Tuesday, February 3, 2015

SNP based module added to the Y TMRCA calculator

The solely STR based Y TMRCA calculator now also can accept SNP based input to compute the TMRCA of a node. Instructions and methodology can be found within the app at the link below:

For now, it uses 7 separate mutation rates that all come from different publications, but not all necessarily using differing methods to derive the rates. I will look to expand these as more substitution mutation rates become available.

Below I have run some quick verifications for 3 separate mutation rate sources:

Poznick (2013) rates via Underhill (2014)

The following is stated in Underhill (2014):
A consensus has not yet been reached on the rate at which Y-chromosome SNPs accumulate within this 9.99Mb sequence. Recent estimates include one SNP per: ~100 years,⁵⁸ 122 years,⁴ 151 years⁵ (deep sequencing reanalysis rate), and 162 years.⁵⁹ Using a rate of one SNP per 122 years, and based on an average branch length of 206 SNPs from the common ancestor of the 13 sequences, we estimate the bifurcation of R1 into R1a and R1b to have occurred ~25,100 ago (95% CI: 21,300–29,000). Using the 8 R1a lineages, with an average length of 48 SNPs accumulated since the common ancestor, we estimate the splintering of R1a-M417 to have occurred rather recently, B5800 years ago (95% CI: 4800–6800). The slowest mutation rate estimate would inflate these time estimates by one third, and the fastest would deflate them by 17%.
Putting in the variables for the R1 node from above into the calculator,
We get an output of:

 R1 - Underhill (2014)
which for the mutation rate they used , i.e. Poznick (2013), the calculator gives 25.15 KYA, close enough to their estimate of 25.1 KYA.
Similarliy for the R1a-M417 node , we get:

R1a-M417 - Underhill (2014)
Again, looking @ the calculator's Poznick TMRCA of 5.86 KYA, we can see it is close enough to their estimate of 5.8 KYA.

Xue (2009) rates via Cruciani (2013)
Here we need to look at Fig. 1 from the publication to estimate the average branch lengths,
For example, for the CT node, the average branch length (not counting the indels) is (10 +6) /2 = 8
For the BT node, the average branch length is (8 + 7 + 16) /2 = 15.5
For a total sequence length of 205.938 Kb (look @ the supplemental material) we get the following results from the calculator for the above nodes:
CT node:

CT Node - Cruciani (2013)
Giving 38.85 KYA for Xue (2009), which compares well to the result of 38.8 KYA found in the publication.
Similarly for the BT node:

BT Node - Cruciani (2013)

Giving 75.27 KYA for Xue (2009) vs 74.5 KYA in the publication, here the calculator is off by 0.77KYA, I suspect the reason could be with the average branch length estimation.

Scozzari (2013) rates for same publication
Branch lengths for this publication are give in the phylogenetic figure at the bottom of the publication;
For example, for the node uniting S04 and S05 (within A1b) we get an average branch length of (10 +14) / 2 = 12 and for the node uniting S18, S19 and S17 (within B2b) we get an average branch length of (((62+43)/2) + 1) + 51)/2 = 52.25
Using a total sequence length of 1.495512 Mb, we get the following results for the above average lengths respectively:
S04 + S05 - Scozzari (2013)
S18 + S19 + S17 - Scozzari (2013)
As can be seen above, for the node within A1b, and for the Scozzari rates we get 12.54 KYA, which is in the range of their computation of 12.5 – 13.5 KYA. Similarly for the node within B2b, we get 54.59 KYA, which is again in the range they give of 51.5 – 55 KYA.

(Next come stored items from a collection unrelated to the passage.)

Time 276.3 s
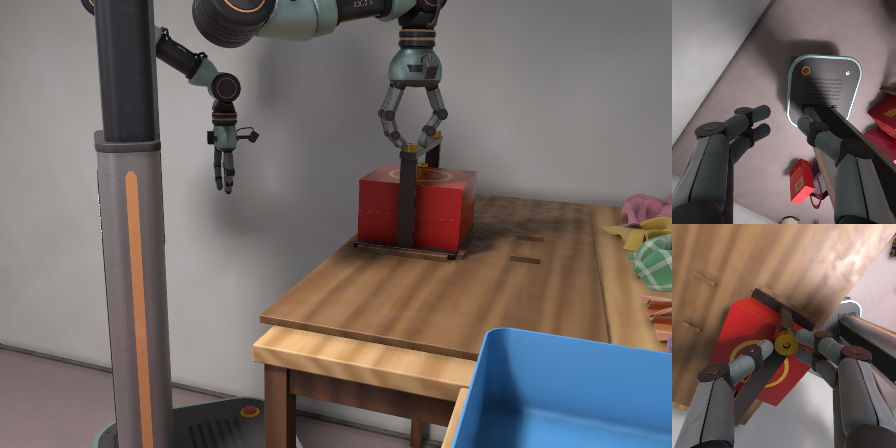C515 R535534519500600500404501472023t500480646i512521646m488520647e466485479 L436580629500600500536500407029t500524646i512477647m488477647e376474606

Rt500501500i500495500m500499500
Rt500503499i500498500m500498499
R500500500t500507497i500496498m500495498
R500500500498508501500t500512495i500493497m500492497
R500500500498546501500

So overall the calculator gives satisfactory results which are in-line with published material.

UPDATE: Incorporated Mendez' 95% CI Mutation rate bounds, Mendez et al. generated 95% CI bounds as a function of years/generation ranging from 20 - 40 years, which is different from the other publications that used a constant 30 years/generation, therefore to obtain 95% CI bounds in terms of per site per generation, I multiplied Mendez' lower bound 95% CI by 20 and the upper bound by 40.

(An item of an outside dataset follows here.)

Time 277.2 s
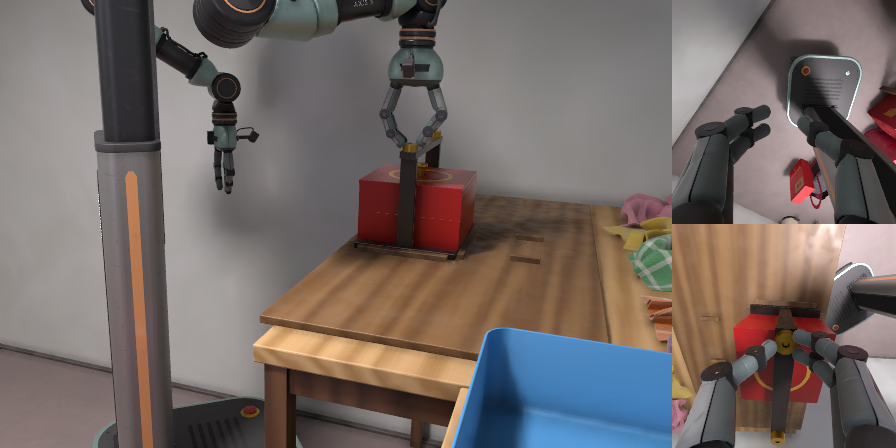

UPDATE2: Taking advantage of the linear relationship of the formula, I have updated the calculator to also accept actual TMRCAs in KYA for a particular mutation rate source as an input, and output the corresponding TMRCAs for the remaining sources.

see also:


  1. I just wanted to say a brief thank you. I'd been worried at the end of last year that you might have been abandoning this treasure of a blog and I'm pleased to see that you've brought in the new year with several solid new posts that make worthwhile reading.

  2. Thanks! I do what I can when I have free time on my hands.